UPDATE: Anderson Carlos Woss has a great answer about Crivo, answered a month before mine: /a/206144/64969
I was a member of the Programming Marathon team at my college. We were the Balloon Collectors, from UECE. And cousins were almost constant during the Marathon issues, so we needed something fast, practical and efficient, very efficient.
The algorithm that we used to calculate prime numbers was the Sieve of Eratosthenes. Why was he efficient? Because he calculated all cousins less than or equal to n
in a time of o(n log log n)
; and only needed to do this once, we could store this calculated value at the beginning of the program and use it further. I also need to point out that the Sieve requires memory o(n)
, so it can only be used for small numbers (like 700 million in C, maybe 100 million in Python, for example).
How does this algorithm work? Well, it works by marking the knowingly raw positions/composite numbers of a vector based on the primes it discovers. At the end of the Sieve, all unmarked positions remaining are known prime numbers.

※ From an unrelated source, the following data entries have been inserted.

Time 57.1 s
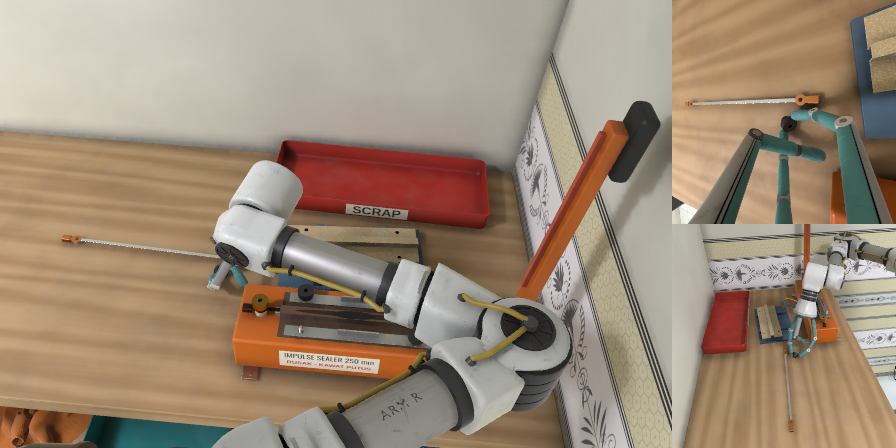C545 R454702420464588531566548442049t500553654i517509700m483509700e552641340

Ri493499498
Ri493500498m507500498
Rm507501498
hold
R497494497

Using the resulting prime vector to calculate the largest prime smaller than n
Suppose I have a vector called numero_eh_primo
boolean. He needs to have at least n + 1
positions to work the Sieve. Obviously the Sieve has already rotated and we have this vector filled as follows:
numero_eh_primo[i]
is true if i
for primo
numero_eh_primo[i]
is false if i
is composed
To find out which prime is smaller than or equal to n
, just go through the vector from n
, decreasing a unit if the position is false and returning the first index found if the value is true.
If I have enough memory, I can apply a memoisation to make future consultations to the same number n
constant order. For this, I need an auxiliary vector called maior_primo_menorque
, that will return the largest prime greater than or equal to the index passed. For example: maior_primo_menorque[100]
returns 97 when completed.
How to know if the value is not filled in? Simple, if null. If null, how to fill in? Well, let’s go to the memoization algorithm:
def get_maior_primo(n):
if maior_primo_menorque[n]:
return maior_primo_menorque[n]
else:
if numero_eh_primo[n]:
maior_primo_menorque[n] = n
return n
else:
maior_primo_menorque[n] = get_maior_primo(n - 1)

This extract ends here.